We can use these knobs to make choices. For example, if other scheduling channels are not available, it makes sense to run the model as wide as possible; and there's a break-even point, where the model performs as well on average as the call center.
Winner take all
The delivery market has a “winner take all” dynamic: more order volume means higher density, means more loaded drivers, means more efficient drivers, means lower cost. This also applies to the ML models. The more deliveries a company has made, the more repeats it will have (eventually, it will cover the entire population of a country/city). The more deliveries a company has made, the better address rules it can extract from its data. More past deliveries lead to higher efficiency today.
There are a lot of ways to improve these models. The simplest one is based on counting. Using the address matching model as a use-case, we can simply count how many dispatches are coming from each rule (like the toy model example
“jumeirah village triangle” -> (latitude, longitude)), compute the delivery performance (=deliveries/dispatches) for each rule, and prune the badly performing ones. There’s an exploration-exploitation trade-off here, so we use an epsilon-greedy strategy. For more on this, see multi-armed bandits.
Good Machine Learning goes hand in hand with good Data Engineering and Analytics. This project came out of building 100s of charts and metrics to understand and visualize Fetchr’s operations and business. For this project, the most relevant were:
- Repeat %: what % of our daily dispatches are going to customer we’ve delivered to before; the higher, the easier it is to do a good job on predicting customer location and behaviour based on past data. Since Fetchr is very successful and operates at scale, we have a fair share of repeats.
- Scheduling accuracy: scheduling accuracy is the % of deliveries where the scheduled coordinate and the delivery coordinate is within X meters. The challenge is, the delivery coordinate is unreliable: sometimes the drivers update the order status hours after the delivery event (eg. while having coffee), so the delivery coordinate is unreliable. The scheduled coordinate itself could also be incorrect. But when the two are close together, it’s very likely that they point to the correct location. Scheduling accuracy can also be benchmarked when back-testing models.
- Delivery performance: Delivery performance is a daily metric, it’s the % of dispatches that are successfully delivered.

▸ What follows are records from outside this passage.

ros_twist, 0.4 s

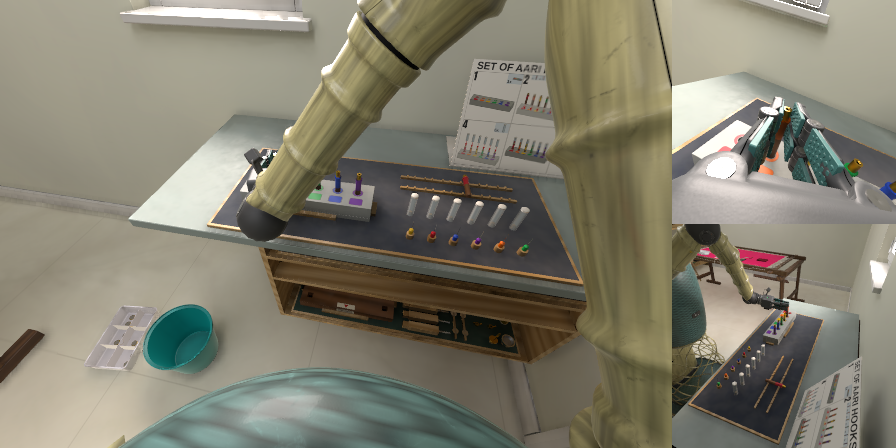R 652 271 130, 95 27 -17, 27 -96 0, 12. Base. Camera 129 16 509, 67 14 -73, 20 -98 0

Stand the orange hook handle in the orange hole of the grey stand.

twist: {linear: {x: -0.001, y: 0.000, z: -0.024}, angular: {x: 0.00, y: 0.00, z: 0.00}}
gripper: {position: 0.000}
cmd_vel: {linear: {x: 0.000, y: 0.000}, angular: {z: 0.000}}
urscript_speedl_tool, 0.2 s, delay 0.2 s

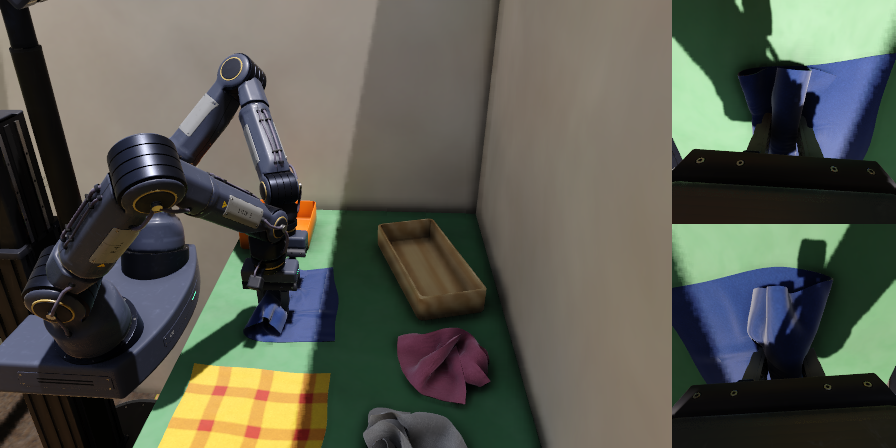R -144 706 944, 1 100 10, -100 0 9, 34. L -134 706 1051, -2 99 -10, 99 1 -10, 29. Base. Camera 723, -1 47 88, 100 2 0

Delivery performance is not something we can back-test when building models, it has to be measured in production, experimentally, eg. on a small 1% release. (Delivery performance is the One Metric That Matters for delivery companies, we live and die by it.)
- Scheduling channel splits, model splits: also a daily metric, it shows what % of dispatches came from which scheduling channel (call center, ML, self-scheduling, etc.), and specifically for the ML channel, what % came from which model.
- Conversion: of all orders passed to the ML model for coordinate prediction, what % do we return a coordinate (instead of
The delivery coordinate prediction service has been a great success at Fetchr. The version currently in production is relatively simple, easy to understand and tunable, and adding exceptions is easy. There are lots of improvement opportunities in the current models themselves, ordering of models based on features, and of course making more complex models. Our goal is to go further up and toward the right in (conversion, accuracy) space!